The Labour peer, Baroness Worthington, told a committee of the House of Lords there was a “deep sense of mistrust” to fracking. Opposition to the process was “genuine and very heart-felt”.
This distrust needs to be addressed, she said. “It can only be done when the government comes forward with comprehensive regulations that ensure that the environment is put at the heart of this and not just seen as an after-thought.”
Baroness Worthington said: “My sense is that the government is taking rather a lackadaisical approach to this and thinking that if the industry says it is doing it, it must be doing it. That is not how you engender trust.”
The discussion came during the committee stage of the Infrastructure Bill, which seeks to give oil and gas companies a right to drill for shale gas below 300m without the permission of a landowner.

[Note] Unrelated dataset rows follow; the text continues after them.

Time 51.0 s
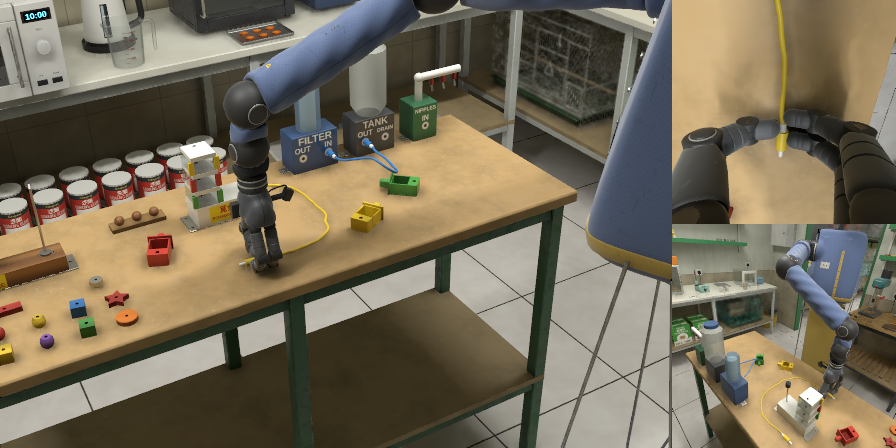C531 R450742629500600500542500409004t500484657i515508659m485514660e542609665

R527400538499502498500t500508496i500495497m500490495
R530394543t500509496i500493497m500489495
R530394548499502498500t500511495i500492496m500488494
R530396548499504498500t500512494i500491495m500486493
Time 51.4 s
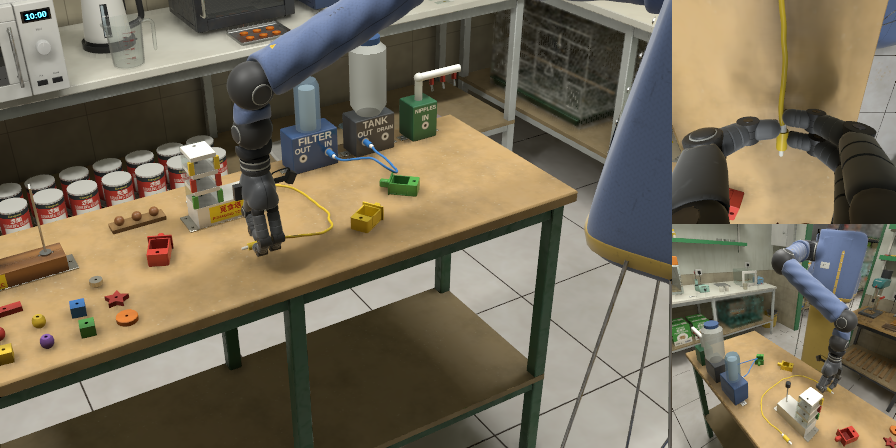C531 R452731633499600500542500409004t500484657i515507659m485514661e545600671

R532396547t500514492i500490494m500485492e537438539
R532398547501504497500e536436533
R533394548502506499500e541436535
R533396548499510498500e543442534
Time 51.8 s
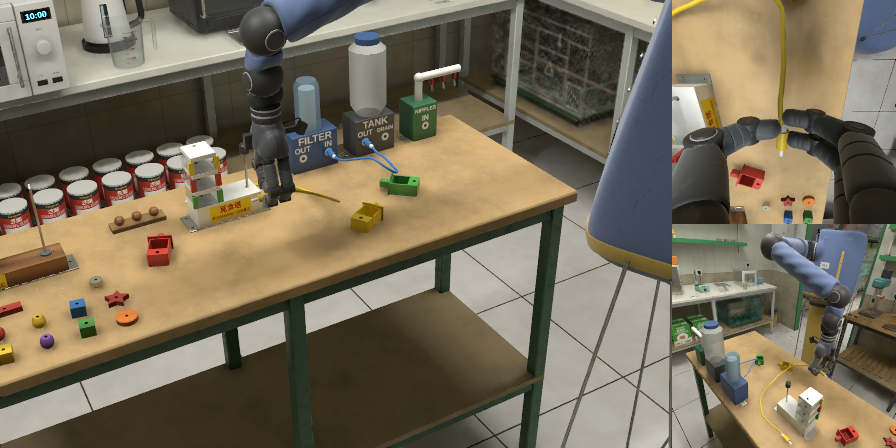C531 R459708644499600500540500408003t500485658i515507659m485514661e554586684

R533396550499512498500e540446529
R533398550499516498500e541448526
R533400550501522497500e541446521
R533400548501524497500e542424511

The government recently added amendments which would give operators rights to leave deep-level land in a different condition and to keep or pass substances deep underground. [See our report]
These amendments did not address any of the environmental aspects of fracking, Lady Worthington said, and this was “regrettable”. She proposed amendments that would require:
- Environmental Impact Assessments for all shale sites
- Baseline monitoring of methane emissions, ecology and surface water for 12 months before shale gas extraction could begin
- Disclosure of the composition and quantity of hydraulic fluid used in fracking
- A report on fugitive greenhouse gas emissions from onshore energy extraction within six months of the bill becoming law
- Local authorities to consult water companies when considering a planning application for shale gas extraction
Amendments proposed by other peers included:
- A mandatory contingency fund to meet the cost of damage to the environment or people (Lord Whitty)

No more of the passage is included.